Further questions can be emailed to


Instructors and Organizers:

Ahreum Amy Han (Chair, Instructor) –
Business Data Analyst at IBM and Lecturer at Southern Illinois University at Carbondale:  Ahreum Amy Han is a Statistician/Data Scientist and currently with IBM and formally with Allstate Corporation and Underwriters Laboratories (UL) Inc. Amy currently is a lecturer at Southern Illinois University at Carbondale for their School of Information Systems and Applied Technologies and a career advisory board member at Department of Mathematical Science for graduate studies of applied mathematics and applied statistics at DePaul University. Amy Han earned her Bachelor of Science in General Mathematics and Master of Science in Applied Mathematics.


DK Kim (Co-Chair, Instructor) – Data Scientist at Edison Energy: DK Kim is currently a data scientist at Edison Energy in Boston, MA. He received his BS in Industrial Engineering with minors in Statistics and Mechanical Engineering from Texas Tech. He worked as a data analyst in healthcare prior to completing a Data Science coding bootcamp to learn Python. DK enjoys traveling and his hobby includes loyalty and frequent flyer program.



Jeho Park (Instructor) – Director of the Quantitative and Computing Lab at Claremont McKenna College: Jeho Park is the founding Director of the Quantitative and Computing Lab at Claremont McKenna College. He leads the center to assist students and faculty with quantitative, statistical, and computational skills through tutoring, workshops, and consultations. He also teaches high performance computing and data science courses. He received a Ph.D. in Engineering and Applied Mathematics/Computer Science from Claremont Graduate University. Dr. Park’s primary research and professional interests include Data Science, Data Analytics and Quantitative Methods, AI/Machine Learning, and High-Performance Computing.

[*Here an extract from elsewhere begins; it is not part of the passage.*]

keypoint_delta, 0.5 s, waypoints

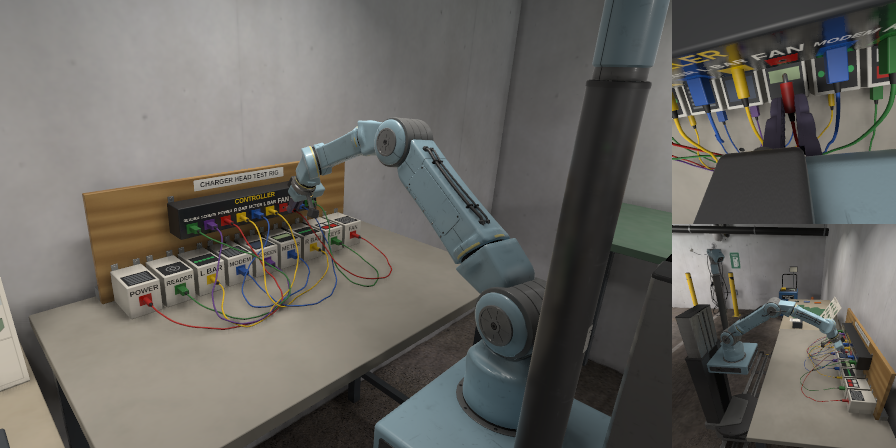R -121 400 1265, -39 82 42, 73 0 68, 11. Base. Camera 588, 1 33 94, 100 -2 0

Albert Lee (Instructor) – Bioinformatics Scientist at Myriad Women’s Health: Albert Lee is a Bioinformatics Scientist at Myriad Women’s Health, a genetic screening company that provides actionable information that guides critical health decisions for women and their families. He specializes in developing robust, scalable bioinformatics pipeline and analyzing large scale genetic data using novel statistical methods and the state-of-the-art scientific computing. Albert received his Ph.D. in Biomedical Informatics at Columbia University.


Karl Kwon (Instructor) – Cloud Data Engineer at Blackboard Insurance: Karl Kwon is a cloud data engineer specializing in data visualization at Blackboard Insurance in New York City area. He loves data and the insights that can be found inside. He develops compelling, intuitive, and functional data visualization tools through statistical optimization and ML models. He holds a Ph.D. in Computer Science from the University of Houston where he developed a powerful data visualization tool of scientific and academic careers called ScholarPlot. Also, he earned his M.S. in Computer Science and a B.S. in Software Engineering, respectively.


Benjamin Lee (Organizer, Instructor) – Senior Research Associate at Weill Cornell Medicine: Benjamin Lee is a Sr. Research Associate at Weill Cornell Medicine.  Ben is a researcher developing machine learning algorithms for cardiac medical imaging focusing on convolutional neural networks for 3D SPECT/PET/CT images for disease detection. Ben received his Ph.D. at the University of Michigan in Electrical Engineering specializing in image processing and image reconstruction and his B.S. from Cornell University.


Stella Chun (Organizer) – Biosciences Account Manager at Thermo Fisher Scientific.  Stella Chun is a bioscience account manager in Life Sciences Solution at Thermo Fisher Scientific.  Stella has led several KSEA career development workshops and events.